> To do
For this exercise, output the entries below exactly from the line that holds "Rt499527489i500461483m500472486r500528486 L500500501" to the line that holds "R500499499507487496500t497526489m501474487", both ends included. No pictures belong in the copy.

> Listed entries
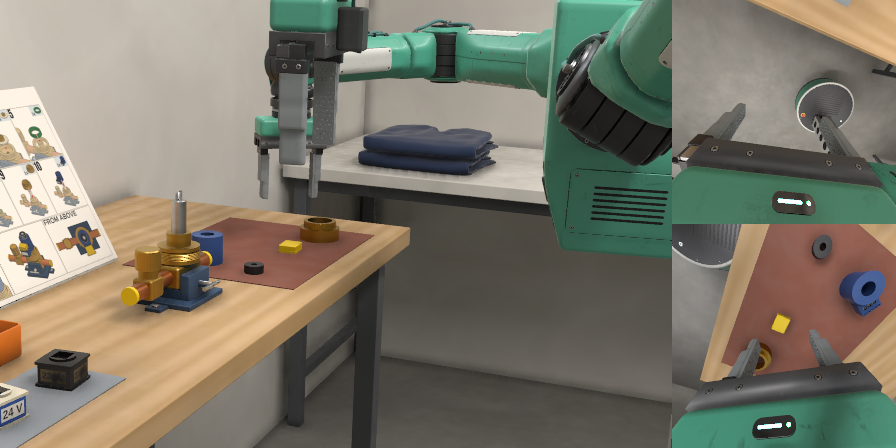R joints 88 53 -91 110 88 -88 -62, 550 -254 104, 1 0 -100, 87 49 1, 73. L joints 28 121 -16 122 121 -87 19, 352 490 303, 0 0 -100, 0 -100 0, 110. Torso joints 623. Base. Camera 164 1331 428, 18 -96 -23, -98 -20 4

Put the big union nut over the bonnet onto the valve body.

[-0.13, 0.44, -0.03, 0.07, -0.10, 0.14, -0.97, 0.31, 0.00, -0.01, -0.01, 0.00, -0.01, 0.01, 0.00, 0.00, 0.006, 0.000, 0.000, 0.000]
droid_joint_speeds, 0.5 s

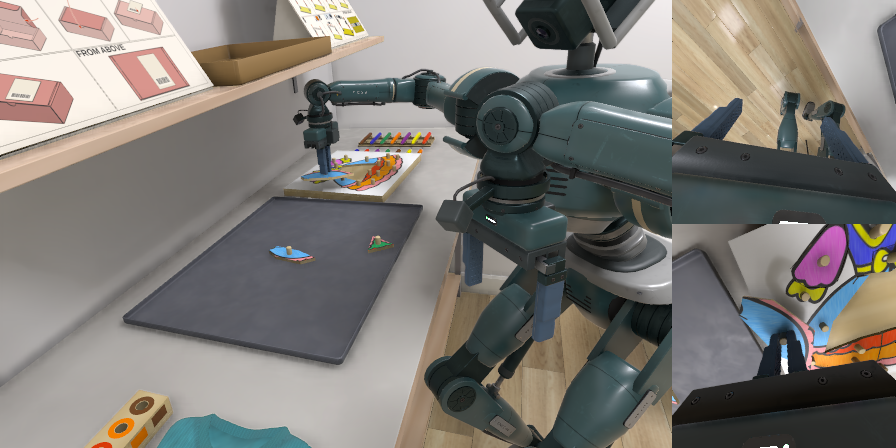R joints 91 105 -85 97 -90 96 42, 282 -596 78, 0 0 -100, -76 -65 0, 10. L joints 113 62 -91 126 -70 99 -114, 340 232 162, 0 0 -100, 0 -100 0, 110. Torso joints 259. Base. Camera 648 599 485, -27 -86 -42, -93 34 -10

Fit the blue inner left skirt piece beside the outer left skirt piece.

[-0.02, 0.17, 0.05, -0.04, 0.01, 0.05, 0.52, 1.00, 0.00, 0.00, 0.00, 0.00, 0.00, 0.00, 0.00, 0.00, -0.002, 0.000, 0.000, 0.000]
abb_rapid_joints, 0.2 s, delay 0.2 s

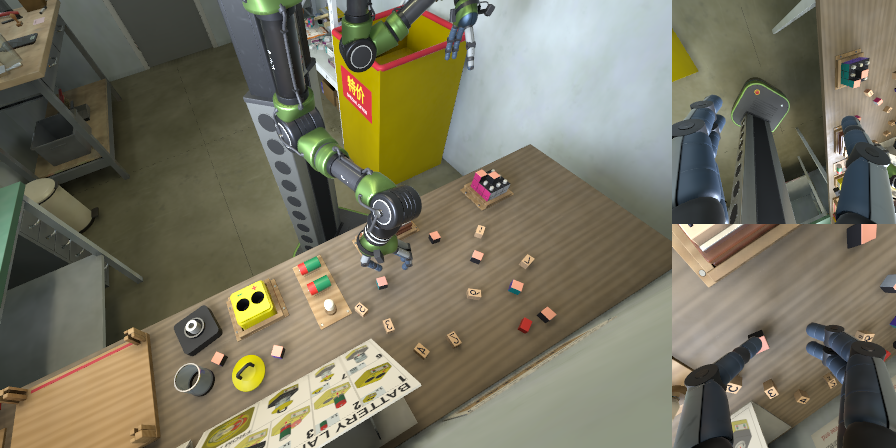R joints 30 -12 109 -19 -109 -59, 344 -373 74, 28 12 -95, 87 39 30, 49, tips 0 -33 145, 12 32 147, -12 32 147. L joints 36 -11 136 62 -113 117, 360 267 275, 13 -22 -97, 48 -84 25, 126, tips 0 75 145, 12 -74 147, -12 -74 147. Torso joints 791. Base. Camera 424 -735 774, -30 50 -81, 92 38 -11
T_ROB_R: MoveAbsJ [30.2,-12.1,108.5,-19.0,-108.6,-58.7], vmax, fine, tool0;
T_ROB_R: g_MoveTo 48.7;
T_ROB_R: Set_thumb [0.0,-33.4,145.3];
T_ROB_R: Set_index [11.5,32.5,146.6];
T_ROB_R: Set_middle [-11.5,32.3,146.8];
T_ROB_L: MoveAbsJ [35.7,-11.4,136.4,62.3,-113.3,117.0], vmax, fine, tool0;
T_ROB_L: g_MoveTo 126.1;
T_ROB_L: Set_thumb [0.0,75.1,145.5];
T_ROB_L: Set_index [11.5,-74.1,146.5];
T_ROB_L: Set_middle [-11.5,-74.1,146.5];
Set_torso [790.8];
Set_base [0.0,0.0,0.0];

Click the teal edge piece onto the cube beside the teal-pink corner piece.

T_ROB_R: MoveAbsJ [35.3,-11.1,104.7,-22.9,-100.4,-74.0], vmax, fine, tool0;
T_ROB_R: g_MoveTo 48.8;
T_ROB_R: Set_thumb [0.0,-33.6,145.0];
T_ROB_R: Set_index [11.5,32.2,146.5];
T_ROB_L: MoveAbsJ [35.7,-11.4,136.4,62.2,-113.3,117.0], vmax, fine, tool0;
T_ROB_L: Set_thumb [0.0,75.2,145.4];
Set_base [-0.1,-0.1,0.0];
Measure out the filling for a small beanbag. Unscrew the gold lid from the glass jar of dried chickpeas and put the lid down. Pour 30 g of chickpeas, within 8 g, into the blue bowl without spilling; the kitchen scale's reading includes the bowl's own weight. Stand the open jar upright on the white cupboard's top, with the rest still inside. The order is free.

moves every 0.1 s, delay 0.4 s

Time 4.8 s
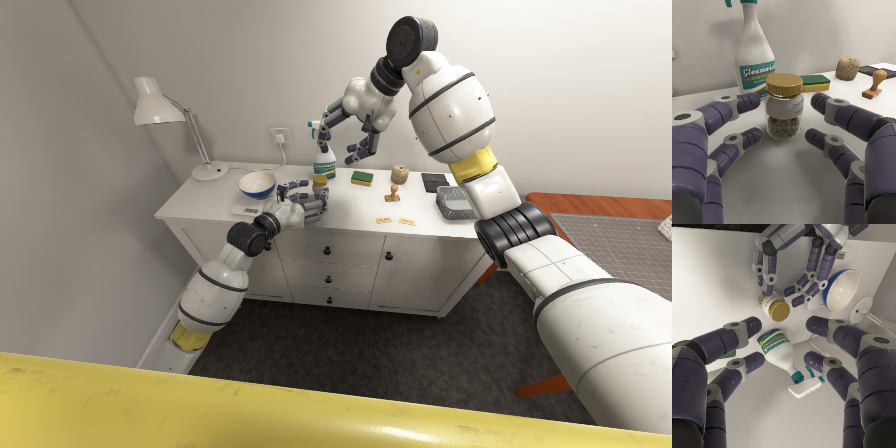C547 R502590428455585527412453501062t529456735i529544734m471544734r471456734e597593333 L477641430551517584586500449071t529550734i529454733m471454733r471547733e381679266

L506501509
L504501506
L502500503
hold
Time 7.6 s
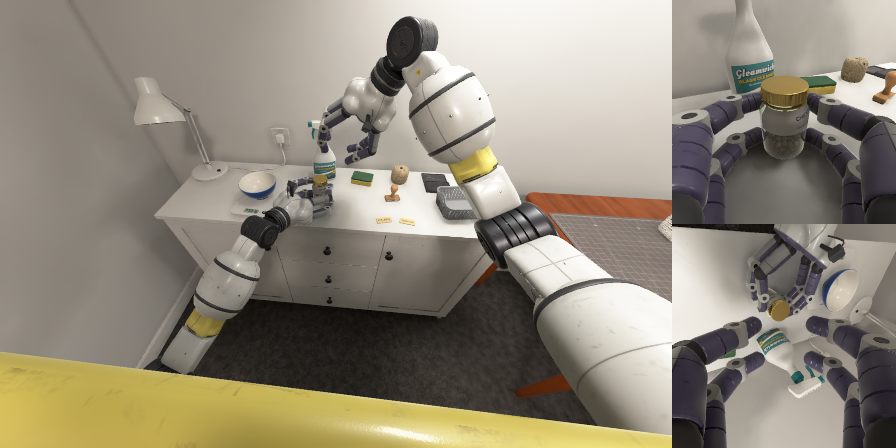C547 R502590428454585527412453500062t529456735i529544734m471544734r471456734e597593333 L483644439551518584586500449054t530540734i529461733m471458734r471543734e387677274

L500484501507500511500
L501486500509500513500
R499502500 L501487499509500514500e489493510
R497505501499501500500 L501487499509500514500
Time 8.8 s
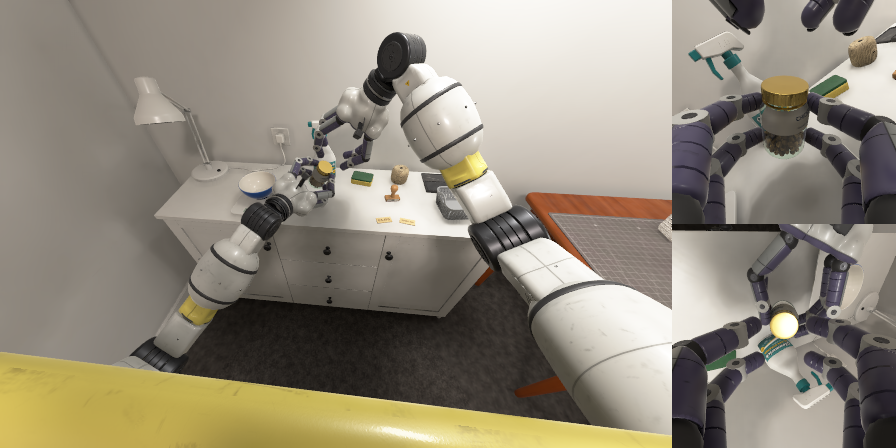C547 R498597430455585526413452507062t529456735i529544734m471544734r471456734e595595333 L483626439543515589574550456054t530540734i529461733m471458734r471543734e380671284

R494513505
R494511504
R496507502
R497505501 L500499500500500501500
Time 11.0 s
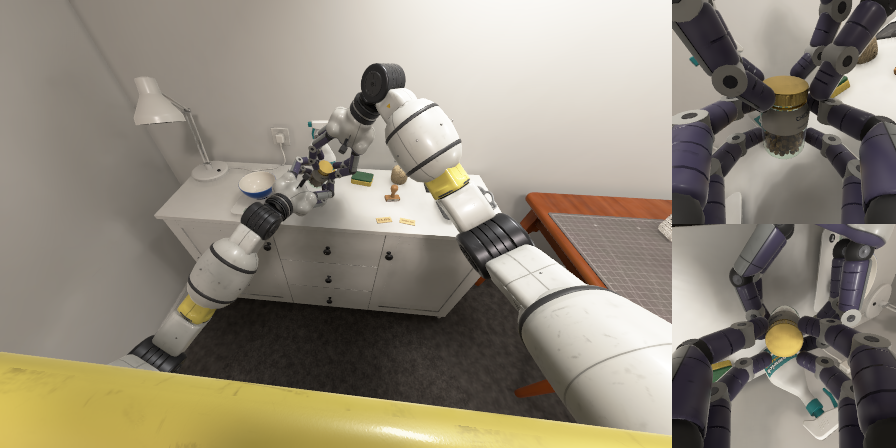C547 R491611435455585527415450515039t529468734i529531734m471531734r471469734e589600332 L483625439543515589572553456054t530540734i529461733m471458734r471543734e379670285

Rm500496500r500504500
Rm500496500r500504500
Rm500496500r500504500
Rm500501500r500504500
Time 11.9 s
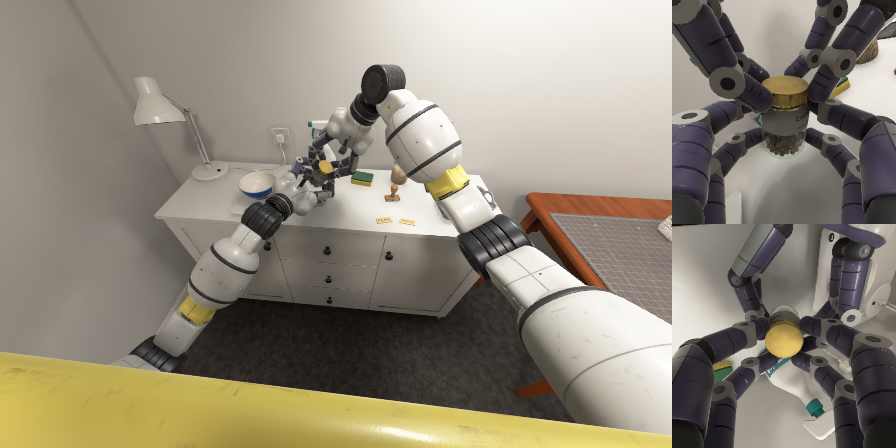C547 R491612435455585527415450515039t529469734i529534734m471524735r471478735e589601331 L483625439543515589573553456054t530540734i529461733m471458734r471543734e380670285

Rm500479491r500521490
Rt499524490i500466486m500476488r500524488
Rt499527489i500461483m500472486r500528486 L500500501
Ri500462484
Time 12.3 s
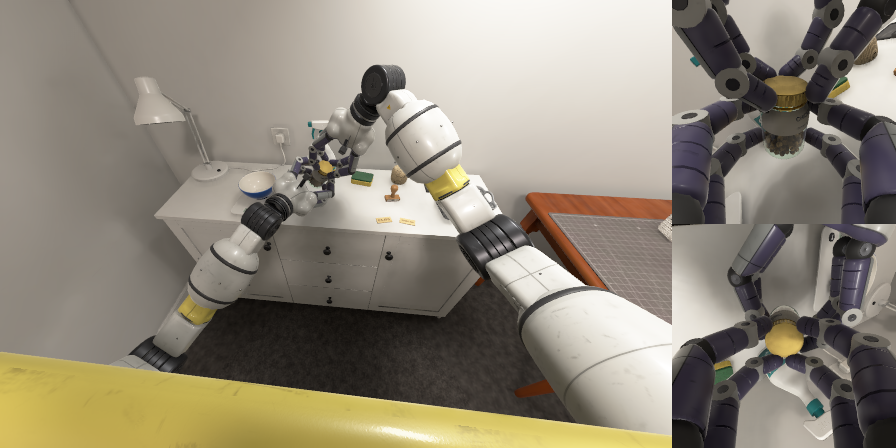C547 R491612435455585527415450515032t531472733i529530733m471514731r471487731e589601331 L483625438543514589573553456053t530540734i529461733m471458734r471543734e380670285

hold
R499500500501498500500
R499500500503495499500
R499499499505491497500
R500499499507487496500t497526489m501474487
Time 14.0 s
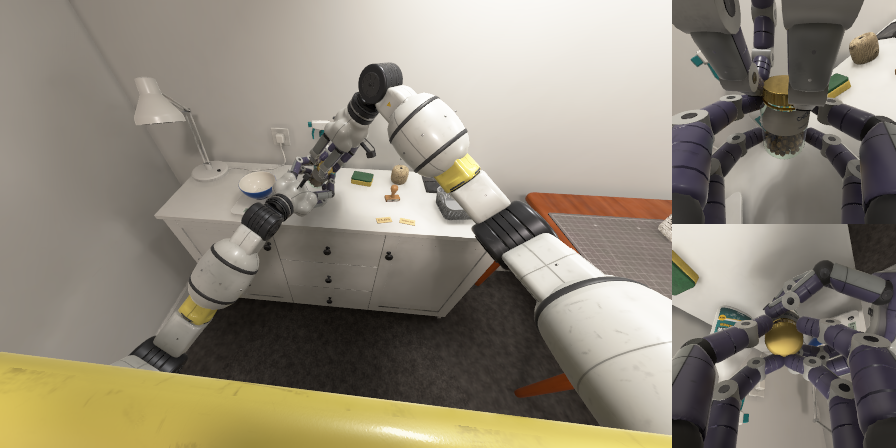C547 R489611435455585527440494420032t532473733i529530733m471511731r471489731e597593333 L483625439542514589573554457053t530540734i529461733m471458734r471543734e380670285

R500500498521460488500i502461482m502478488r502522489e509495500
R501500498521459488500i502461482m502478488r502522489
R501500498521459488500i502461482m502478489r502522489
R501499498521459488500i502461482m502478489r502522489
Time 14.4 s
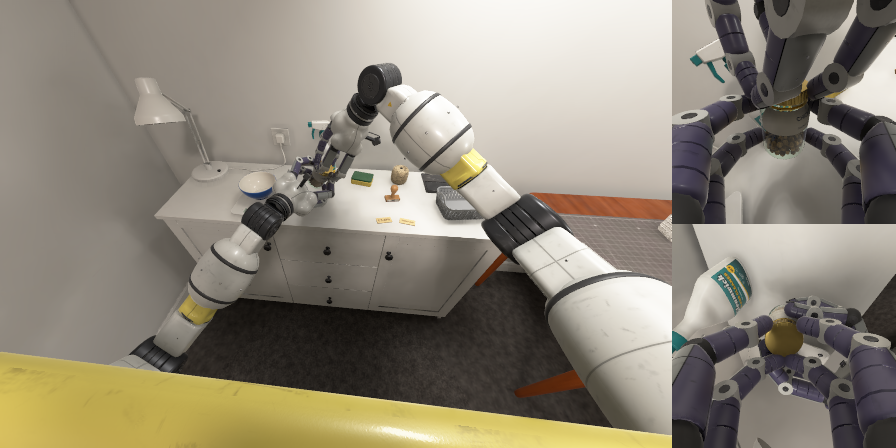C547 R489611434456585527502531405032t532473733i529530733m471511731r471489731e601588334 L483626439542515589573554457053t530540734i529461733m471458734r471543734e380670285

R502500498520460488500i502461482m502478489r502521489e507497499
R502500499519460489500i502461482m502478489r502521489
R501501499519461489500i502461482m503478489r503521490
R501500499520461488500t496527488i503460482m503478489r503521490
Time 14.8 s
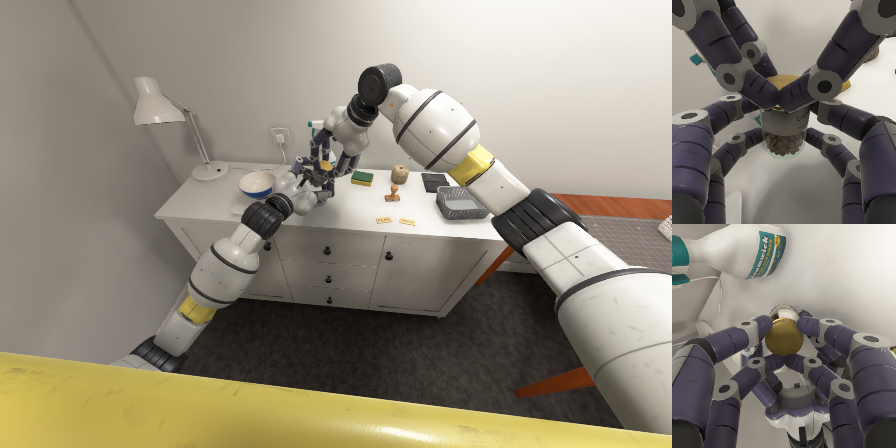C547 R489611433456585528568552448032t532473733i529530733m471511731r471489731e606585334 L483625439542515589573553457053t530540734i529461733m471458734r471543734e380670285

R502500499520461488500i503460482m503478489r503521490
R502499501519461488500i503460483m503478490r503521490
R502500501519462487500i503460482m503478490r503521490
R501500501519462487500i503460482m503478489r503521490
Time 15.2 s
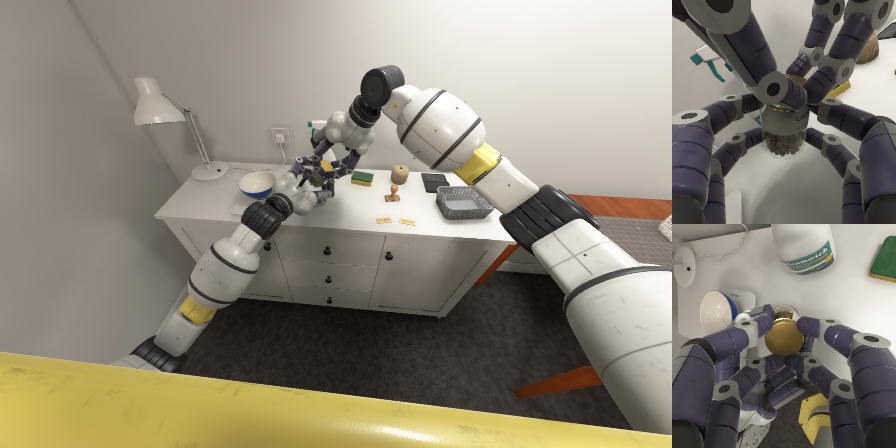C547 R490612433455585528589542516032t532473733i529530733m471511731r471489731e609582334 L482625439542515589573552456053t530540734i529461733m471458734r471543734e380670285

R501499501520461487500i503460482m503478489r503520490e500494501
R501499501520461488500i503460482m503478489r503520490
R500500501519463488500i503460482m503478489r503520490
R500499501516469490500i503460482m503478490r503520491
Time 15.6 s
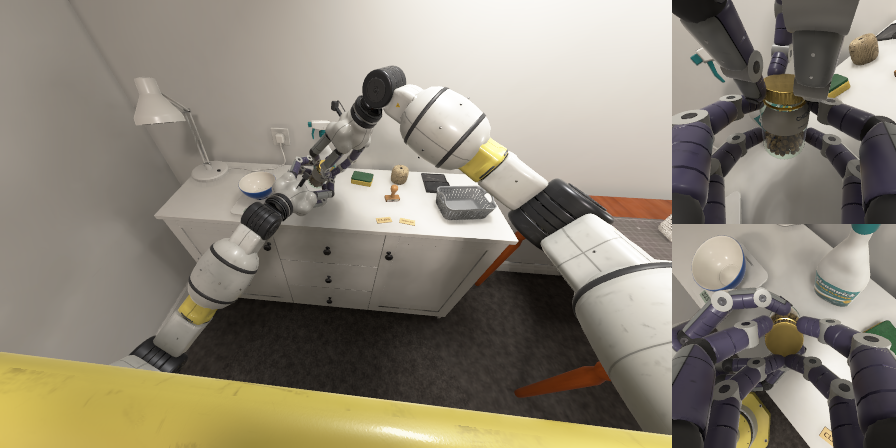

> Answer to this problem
Rt499527489i500461483m500472486r500528486 L500500501
Ri500462484
Time 12.3 s
C547 R491612435455585527415450515032t531472733i529530733m471514731r471487731e589601331 L483625438543514589573553456053t530540734i529461733m471458734r471543734e380670285

hold
R499500500501498500500
R499500500503495499500
R499499499505491497500
R500499499507487496500t497526489m501474487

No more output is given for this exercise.